Step 4: Update the Setup Configuration¶
Modify setup.py to point to your nodes.
File: ~/ros2_ws/src/my_python_pkg/setup.py
from setuptools import setup
package_name = 'my_python_pkg'
setup(
name=package_name,
version='0.0.0',
packages=[package_name],
install_requires=['setuptools'],
zip_safe=True,
maintainer='your_name',
maintainer_email='your_email@example.com',
description='A simple publisher and subscriber example in ROS 2',
license='Apache License 2.0',
tests_require=['pytest'],
entry_points={
'console_scripts': [
'simple_publisher = my_python_pkg.simple_publisher:main',
'simple_subscriber = my_python_pkg.simple_subscriber:main',
],
},
)
Step 5: Build and Source the Package¶
Go to the workspace root, build the package, and source it:
cd ~/ros2_ws
colcon build
source install/setup.bash
Replace
.bashwith the appropriate Shell if you are not using Bash Shell
Step 6: Run the Nodes¶
In two separate terminals, run the publisher and subscriber:
Terminal 1: Publisher¶
source ~/ros2_ws/install/setup.bash
ros2 run my_python_pkg simple_publisher
Terminal 2: Subscriber¶
source ~/ros2_ws/install/setup.bash
ros2 run my_python_pkg simple_subscriber
Expected Output¶
- Publisher Terminal:
bash
[INFO] [simple_publisher]: Publishing: "Hello ROS 2: 0"

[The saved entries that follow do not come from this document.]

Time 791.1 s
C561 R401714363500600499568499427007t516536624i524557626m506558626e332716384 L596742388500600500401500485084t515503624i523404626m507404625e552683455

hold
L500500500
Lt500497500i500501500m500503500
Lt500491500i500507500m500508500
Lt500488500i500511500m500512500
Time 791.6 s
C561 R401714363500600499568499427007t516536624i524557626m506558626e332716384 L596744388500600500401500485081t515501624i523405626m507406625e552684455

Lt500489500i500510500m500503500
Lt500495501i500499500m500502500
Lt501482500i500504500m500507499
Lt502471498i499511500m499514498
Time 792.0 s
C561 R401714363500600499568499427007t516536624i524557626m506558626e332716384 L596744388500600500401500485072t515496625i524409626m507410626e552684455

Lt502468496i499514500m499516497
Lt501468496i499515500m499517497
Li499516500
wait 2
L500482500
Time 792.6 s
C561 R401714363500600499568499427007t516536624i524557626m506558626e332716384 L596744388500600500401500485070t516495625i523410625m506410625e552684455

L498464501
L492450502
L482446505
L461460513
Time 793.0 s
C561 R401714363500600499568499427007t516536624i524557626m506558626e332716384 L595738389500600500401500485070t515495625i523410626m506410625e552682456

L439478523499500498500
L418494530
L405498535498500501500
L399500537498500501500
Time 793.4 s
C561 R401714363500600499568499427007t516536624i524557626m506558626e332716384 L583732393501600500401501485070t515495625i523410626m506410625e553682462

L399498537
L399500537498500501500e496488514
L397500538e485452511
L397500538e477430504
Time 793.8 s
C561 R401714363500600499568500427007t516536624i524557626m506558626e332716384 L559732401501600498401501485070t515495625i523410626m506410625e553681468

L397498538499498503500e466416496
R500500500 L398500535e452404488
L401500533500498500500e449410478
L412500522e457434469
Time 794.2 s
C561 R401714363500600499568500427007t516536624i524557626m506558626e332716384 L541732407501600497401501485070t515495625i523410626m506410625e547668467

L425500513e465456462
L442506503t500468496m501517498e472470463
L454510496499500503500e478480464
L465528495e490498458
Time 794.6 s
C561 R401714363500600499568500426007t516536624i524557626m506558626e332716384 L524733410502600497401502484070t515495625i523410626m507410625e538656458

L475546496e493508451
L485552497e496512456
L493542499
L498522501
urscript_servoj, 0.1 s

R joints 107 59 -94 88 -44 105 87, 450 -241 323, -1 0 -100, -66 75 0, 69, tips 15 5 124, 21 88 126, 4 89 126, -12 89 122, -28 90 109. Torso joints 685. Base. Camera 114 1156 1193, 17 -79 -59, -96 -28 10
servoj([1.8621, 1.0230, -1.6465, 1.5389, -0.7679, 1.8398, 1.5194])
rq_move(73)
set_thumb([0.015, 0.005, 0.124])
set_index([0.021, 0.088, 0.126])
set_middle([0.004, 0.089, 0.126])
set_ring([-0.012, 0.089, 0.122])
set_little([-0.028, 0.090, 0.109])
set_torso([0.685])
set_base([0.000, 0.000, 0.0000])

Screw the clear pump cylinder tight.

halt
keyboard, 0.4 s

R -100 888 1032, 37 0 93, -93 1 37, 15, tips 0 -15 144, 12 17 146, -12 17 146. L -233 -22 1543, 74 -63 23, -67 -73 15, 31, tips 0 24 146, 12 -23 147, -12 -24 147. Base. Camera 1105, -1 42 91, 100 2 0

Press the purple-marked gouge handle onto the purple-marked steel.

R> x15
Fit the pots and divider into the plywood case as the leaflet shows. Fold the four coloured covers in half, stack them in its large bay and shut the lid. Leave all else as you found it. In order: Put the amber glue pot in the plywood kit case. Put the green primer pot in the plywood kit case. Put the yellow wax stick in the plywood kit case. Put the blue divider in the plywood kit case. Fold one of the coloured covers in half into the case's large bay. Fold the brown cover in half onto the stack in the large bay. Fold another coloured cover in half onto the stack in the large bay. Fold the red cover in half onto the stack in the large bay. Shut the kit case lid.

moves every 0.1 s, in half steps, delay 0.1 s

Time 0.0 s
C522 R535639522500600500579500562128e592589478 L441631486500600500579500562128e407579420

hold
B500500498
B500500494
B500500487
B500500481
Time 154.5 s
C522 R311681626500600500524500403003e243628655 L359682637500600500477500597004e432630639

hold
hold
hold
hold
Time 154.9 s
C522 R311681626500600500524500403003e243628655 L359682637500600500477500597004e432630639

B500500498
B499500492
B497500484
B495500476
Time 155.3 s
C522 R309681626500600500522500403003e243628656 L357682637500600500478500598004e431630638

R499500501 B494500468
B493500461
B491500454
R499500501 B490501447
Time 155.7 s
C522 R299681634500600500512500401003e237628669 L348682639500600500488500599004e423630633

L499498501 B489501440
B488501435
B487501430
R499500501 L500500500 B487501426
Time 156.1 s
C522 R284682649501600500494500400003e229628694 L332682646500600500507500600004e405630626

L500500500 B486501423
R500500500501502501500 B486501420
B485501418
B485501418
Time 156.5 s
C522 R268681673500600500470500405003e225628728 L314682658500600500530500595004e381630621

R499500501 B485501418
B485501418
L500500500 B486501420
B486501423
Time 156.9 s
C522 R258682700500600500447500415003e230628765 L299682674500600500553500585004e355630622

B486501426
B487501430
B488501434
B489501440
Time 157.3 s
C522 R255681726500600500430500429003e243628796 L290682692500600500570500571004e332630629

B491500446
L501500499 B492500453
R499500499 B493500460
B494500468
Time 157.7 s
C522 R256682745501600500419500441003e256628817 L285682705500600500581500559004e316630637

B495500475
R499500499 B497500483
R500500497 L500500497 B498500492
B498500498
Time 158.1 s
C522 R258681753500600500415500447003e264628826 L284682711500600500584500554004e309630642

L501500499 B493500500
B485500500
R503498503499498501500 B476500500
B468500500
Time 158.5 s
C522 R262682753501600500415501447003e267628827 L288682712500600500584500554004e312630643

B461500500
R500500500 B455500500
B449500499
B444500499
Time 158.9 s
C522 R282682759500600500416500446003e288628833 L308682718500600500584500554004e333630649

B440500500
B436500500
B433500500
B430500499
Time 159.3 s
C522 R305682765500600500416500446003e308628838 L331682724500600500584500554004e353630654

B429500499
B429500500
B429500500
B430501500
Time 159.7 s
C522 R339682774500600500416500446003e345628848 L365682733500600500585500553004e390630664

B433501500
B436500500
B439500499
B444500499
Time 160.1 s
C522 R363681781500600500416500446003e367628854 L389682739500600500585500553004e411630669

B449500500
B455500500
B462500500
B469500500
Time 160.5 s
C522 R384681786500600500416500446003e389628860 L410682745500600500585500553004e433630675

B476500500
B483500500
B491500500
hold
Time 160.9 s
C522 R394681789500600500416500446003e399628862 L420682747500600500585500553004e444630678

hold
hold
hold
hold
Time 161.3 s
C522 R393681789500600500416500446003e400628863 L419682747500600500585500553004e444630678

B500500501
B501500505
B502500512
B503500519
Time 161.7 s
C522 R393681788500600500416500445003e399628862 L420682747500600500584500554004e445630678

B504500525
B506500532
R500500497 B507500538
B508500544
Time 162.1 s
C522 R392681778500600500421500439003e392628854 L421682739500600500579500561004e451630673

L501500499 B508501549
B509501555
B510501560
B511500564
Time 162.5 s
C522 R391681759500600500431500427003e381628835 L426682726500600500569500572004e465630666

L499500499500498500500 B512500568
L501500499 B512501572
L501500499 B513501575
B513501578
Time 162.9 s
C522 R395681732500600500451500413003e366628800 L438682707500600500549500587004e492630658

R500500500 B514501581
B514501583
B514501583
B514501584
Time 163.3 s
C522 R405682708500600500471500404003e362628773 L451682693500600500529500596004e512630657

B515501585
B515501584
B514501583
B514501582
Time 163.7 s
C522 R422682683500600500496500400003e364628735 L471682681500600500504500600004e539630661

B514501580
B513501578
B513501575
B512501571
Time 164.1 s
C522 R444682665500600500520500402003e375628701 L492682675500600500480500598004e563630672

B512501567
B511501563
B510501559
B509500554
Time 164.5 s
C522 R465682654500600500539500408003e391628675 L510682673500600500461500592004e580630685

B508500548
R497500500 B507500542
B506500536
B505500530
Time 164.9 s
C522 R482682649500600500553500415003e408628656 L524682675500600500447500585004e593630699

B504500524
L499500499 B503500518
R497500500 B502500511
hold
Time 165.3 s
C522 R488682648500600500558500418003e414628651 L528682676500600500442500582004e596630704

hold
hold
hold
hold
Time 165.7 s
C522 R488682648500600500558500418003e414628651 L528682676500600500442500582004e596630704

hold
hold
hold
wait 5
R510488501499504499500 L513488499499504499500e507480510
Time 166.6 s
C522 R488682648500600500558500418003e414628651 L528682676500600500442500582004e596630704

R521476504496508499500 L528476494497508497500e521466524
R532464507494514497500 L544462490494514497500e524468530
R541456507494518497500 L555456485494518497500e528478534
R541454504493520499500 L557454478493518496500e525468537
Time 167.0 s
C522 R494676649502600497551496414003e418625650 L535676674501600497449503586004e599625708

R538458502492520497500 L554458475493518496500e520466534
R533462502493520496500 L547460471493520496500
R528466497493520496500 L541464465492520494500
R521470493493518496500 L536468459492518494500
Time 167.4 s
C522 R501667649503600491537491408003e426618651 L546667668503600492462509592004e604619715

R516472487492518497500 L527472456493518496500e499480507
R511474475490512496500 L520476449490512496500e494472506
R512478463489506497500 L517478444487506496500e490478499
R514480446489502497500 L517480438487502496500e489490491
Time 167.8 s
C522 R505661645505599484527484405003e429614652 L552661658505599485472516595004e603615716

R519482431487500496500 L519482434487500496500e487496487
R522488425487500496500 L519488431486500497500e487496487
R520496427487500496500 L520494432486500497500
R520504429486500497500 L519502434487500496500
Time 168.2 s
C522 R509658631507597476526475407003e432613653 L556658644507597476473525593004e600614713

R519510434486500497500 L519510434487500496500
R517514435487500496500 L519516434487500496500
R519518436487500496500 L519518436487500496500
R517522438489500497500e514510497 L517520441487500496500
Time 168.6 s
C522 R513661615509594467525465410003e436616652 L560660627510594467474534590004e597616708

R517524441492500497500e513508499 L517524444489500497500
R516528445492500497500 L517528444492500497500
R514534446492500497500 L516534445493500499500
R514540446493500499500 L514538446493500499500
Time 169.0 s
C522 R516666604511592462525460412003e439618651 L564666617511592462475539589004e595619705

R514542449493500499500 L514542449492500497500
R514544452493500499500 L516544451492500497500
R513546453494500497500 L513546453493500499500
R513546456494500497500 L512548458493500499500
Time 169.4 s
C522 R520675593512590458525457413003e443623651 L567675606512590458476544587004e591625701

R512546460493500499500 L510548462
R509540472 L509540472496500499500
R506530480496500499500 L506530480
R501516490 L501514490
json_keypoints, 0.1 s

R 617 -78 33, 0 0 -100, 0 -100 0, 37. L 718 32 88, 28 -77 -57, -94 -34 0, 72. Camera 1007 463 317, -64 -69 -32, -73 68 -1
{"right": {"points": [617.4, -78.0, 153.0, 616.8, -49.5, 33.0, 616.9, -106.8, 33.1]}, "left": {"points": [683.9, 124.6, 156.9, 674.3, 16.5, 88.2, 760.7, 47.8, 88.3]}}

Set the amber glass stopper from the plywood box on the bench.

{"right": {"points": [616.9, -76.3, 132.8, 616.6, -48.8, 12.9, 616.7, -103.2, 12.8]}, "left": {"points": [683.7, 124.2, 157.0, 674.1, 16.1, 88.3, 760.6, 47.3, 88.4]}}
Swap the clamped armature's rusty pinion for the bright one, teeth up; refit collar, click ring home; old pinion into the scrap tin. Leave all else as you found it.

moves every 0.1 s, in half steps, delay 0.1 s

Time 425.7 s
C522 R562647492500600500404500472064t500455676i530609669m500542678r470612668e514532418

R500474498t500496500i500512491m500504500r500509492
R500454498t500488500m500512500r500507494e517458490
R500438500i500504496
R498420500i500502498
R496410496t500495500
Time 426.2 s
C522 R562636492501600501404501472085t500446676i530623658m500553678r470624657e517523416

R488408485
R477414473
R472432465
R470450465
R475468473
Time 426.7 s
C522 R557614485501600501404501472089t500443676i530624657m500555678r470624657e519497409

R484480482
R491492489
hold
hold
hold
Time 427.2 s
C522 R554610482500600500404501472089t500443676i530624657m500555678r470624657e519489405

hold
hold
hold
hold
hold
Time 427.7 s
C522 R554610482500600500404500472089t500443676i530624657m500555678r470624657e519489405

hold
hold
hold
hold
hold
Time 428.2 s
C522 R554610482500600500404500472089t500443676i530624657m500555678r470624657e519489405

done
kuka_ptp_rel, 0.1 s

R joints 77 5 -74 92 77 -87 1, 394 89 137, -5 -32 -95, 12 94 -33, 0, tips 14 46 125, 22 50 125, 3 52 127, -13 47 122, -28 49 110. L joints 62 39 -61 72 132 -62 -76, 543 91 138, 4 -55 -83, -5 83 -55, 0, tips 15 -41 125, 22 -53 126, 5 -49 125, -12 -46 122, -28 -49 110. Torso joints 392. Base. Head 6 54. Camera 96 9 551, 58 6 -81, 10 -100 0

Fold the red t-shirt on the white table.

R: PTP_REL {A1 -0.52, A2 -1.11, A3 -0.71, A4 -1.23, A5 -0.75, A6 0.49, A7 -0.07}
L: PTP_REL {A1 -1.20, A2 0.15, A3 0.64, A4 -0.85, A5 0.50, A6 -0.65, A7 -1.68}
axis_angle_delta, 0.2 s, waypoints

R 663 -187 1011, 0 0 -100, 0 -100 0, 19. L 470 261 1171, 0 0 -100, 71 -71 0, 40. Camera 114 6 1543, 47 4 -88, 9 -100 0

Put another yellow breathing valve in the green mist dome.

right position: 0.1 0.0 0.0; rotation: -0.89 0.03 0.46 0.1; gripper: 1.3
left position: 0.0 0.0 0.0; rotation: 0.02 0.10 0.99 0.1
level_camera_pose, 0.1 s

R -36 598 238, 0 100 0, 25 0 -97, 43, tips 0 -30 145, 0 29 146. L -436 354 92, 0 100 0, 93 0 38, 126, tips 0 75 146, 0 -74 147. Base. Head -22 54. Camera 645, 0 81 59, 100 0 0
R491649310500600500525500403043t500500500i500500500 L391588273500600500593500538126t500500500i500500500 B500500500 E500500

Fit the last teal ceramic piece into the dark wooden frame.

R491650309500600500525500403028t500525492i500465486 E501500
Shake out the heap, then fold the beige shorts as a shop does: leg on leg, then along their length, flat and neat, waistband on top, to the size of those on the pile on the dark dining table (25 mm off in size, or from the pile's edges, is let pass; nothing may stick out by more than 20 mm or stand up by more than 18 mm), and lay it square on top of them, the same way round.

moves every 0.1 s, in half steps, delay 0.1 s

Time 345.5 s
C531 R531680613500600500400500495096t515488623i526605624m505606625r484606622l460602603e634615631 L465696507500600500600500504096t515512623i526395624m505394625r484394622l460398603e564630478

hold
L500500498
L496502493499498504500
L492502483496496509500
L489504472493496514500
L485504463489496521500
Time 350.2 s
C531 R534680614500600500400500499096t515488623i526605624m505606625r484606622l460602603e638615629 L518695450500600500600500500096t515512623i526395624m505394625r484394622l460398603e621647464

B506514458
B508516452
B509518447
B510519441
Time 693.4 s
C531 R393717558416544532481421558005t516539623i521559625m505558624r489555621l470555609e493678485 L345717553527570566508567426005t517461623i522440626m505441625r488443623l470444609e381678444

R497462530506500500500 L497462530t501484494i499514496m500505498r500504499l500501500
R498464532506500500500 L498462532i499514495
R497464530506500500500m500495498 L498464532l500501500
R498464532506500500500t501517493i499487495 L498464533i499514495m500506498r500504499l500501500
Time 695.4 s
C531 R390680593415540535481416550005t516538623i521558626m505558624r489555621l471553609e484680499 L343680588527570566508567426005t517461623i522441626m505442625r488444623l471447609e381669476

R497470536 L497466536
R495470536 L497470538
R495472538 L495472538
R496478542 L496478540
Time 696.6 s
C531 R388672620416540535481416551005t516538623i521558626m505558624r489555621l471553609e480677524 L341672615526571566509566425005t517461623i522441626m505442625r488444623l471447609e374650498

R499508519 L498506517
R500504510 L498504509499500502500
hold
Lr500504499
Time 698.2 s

[INFO] [simple_publisher]: Publishing: "Hello ROS 2: 1"
...
- Subscriber Terminal:
bash
[INFO] [simple_subscriber]: Received: "Hello ROS 2: 0"
[INFO] [simple_subscriber]: Received: "Hello ROS 2: 1"
...
Part 2 (Difficulty: 1) - ROS 2 CLI Introspection¶
Objective¶
Learn how to debug and inspect live systems
Tasks¶
With your nodes running, open a new terminal and execute:
- List all active nodes:
bash
ros2 node list
- Get detailed information about a node:
bash
ros2 node info /simple_publisher
ros2 node info /simple_subscriber
- List all active topics:
bash
ros2 topic list
- Get information about the
ros2introtopic:
bash
ros2 topic info /ros2intro
- Echo messages from the topic:
bash
ros2 topic echo /ros2intro
- Check the publishing rate:
bash
ros2 topic hz /ros2intro
Part 3 (Difficulty: 4) - Custom Message Types¶
Overview¶
Custom message types allow you to define your own data structures for communication between nodes. Instead of using only standard messages like String or Float32, you can create messages that bundle multiple fields together, making your code more organized and meaningful.
Understanding Custom Messages¶
Why Use Custom Messages?¶
Standard Message:
# Publishing speed as a Float32
speed_msg = Float32()
speed_msg.data = 25.5
Custom Message:
# Publishing complete vehicle state
vehicle_msg = VehicleState()
vehicle_msg.speed = 25.5
vehicle_msg.steering_angle = 15.0
vehicle_msg.throttle = 0.8
vehicle_msg.timestamp = self.get_clock().now().to_msg()
Custom messages are more descriptive, organized, and maintainable for complex robotic applications.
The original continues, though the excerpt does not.